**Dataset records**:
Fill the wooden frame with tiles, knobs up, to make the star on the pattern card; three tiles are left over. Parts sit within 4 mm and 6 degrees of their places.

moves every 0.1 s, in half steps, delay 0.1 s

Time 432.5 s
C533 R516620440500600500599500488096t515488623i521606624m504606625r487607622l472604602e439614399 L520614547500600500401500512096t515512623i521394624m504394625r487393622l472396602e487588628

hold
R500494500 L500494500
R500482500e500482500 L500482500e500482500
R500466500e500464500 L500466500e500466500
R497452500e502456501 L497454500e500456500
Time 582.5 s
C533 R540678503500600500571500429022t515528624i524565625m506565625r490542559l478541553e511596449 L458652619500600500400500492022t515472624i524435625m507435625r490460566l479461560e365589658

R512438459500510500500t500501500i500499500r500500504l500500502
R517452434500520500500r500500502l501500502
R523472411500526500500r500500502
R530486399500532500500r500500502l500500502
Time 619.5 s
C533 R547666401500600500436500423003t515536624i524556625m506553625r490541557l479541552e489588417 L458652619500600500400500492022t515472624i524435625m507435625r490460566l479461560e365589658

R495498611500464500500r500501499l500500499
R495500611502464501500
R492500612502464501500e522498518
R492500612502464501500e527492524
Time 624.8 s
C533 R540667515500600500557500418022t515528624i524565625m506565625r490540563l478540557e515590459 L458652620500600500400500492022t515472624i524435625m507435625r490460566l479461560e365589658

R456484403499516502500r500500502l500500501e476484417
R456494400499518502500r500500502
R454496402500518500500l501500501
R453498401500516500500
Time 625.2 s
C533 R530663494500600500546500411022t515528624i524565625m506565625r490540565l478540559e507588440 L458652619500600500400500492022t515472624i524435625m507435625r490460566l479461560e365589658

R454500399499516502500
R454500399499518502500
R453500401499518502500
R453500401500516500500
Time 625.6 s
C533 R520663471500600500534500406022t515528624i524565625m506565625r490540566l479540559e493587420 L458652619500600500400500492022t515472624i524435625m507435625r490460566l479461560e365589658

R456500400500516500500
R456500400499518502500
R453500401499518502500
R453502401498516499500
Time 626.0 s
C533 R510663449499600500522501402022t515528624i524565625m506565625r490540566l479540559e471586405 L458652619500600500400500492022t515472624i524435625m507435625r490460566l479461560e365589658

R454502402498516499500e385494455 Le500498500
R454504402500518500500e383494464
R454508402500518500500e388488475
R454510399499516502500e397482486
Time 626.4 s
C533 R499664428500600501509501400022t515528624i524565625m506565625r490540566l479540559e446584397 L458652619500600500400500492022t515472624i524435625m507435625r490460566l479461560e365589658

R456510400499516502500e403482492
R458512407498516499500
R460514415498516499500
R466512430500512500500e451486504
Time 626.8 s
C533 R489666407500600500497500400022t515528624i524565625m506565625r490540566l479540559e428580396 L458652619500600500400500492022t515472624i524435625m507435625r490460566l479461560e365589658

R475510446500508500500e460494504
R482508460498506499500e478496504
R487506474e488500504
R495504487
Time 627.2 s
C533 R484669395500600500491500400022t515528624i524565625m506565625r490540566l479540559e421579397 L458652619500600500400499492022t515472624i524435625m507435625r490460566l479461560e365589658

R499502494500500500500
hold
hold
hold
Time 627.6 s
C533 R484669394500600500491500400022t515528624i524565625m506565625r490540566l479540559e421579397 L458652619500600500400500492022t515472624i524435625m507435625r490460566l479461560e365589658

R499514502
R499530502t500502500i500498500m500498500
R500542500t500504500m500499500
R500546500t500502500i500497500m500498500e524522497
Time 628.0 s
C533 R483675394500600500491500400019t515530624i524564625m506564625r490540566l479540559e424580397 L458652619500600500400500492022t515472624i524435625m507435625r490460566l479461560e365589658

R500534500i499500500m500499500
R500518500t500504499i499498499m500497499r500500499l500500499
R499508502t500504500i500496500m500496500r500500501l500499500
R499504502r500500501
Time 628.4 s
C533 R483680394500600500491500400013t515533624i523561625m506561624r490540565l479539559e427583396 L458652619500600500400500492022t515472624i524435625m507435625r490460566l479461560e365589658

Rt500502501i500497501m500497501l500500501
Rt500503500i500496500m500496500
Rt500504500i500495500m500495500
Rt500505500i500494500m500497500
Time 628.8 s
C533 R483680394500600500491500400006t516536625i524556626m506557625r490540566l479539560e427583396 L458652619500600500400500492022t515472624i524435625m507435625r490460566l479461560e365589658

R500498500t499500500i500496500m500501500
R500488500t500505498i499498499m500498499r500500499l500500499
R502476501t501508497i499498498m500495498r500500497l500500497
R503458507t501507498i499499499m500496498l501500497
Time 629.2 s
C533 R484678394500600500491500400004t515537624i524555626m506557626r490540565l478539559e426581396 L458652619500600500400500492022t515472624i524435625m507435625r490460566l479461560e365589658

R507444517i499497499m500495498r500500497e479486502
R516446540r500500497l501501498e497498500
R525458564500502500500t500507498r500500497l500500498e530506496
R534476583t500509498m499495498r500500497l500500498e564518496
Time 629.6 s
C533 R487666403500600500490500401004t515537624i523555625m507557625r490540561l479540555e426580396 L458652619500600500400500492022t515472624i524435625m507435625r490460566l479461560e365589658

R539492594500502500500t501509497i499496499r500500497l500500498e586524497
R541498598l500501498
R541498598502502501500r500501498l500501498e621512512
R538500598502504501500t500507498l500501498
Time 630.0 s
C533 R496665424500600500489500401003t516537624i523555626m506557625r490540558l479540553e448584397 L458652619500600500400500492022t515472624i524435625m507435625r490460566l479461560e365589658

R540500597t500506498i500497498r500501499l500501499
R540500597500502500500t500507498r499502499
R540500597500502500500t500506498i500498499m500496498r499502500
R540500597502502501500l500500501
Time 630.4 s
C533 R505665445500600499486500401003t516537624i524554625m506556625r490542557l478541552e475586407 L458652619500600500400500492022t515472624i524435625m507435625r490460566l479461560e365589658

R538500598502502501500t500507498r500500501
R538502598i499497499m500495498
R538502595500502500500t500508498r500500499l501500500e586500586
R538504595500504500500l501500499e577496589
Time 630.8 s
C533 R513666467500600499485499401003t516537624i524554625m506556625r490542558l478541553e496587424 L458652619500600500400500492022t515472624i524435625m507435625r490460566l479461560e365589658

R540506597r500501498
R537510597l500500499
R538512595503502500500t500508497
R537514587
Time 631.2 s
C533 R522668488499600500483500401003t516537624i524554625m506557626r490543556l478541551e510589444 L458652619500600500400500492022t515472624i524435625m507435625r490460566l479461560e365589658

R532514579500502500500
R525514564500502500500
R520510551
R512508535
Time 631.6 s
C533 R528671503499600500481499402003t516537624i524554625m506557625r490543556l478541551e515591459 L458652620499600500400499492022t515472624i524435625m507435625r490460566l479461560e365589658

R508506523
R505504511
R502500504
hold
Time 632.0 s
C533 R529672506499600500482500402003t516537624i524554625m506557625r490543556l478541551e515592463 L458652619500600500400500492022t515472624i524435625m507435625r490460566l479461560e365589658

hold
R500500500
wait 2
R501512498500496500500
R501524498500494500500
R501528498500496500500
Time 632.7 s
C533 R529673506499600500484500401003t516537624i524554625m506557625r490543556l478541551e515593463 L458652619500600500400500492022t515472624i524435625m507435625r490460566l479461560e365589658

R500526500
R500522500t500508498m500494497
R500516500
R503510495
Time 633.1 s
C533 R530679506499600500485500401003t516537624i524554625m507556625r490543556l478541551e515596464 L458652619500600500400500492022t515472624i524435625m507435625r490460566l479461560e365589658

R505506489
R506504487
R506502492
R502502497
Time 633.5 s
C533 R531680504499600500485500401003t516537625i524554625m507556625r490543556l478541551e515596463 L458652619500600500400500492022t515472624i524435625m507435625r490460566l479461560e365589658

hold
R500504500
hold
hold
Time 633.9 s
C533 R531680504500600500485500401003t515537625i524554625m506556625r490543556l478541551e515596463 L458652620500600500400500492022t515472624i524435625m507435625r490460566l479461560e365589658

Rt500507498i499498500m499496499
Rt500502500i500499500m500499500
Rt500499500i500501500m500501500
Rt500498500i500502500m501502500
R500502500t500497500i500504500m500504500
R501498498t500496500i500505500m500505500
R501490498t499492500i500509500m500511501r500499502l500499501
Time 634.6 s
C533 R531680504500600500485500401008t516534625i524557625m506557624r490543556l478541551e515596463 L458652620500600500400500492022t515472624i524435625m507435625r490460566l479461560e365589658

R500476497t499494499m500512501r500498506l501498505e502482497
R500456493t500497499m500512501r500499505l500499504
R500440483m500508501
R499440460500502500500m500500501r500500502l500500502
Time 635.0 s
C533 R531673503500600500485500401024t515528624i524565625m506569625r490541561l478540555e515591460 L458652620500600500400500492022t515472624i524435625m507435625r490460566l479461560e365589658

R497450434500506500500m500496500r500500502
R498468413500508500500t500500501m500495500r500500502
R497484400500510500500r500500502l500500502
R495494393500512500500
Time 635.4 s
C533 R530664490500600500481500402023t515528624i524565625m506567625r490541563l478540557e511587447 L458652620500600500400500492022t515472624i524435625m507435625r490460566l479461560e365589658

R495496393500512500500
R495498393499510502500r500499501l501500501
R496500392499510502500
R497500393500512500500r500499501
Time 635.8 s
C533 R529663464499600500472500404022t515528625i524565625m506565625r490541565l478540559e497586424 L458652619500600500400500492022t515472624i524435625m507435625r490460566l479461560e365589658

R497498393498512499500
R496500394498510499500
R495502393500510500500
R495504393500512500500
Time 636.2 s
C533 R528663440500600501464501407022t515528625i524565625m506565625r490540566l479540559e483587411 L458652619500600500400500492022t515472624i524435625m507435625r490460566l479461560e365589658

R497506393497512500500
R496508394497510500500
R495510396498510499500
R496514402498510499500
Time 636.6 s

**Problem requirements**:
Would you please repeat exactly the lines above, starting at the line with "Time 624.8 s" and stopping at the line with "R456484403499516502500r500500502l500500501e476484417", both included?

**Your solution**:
Time 624.8 s
C533 R540667515500600500557500418022t515528624i524565625m506565625r490540563l478540557e515590459 L458652620500600500400500492022t515472624i524435625m507435625r490460566l479461560e365589658

R456484403499516502500r500500502l500500501e476484417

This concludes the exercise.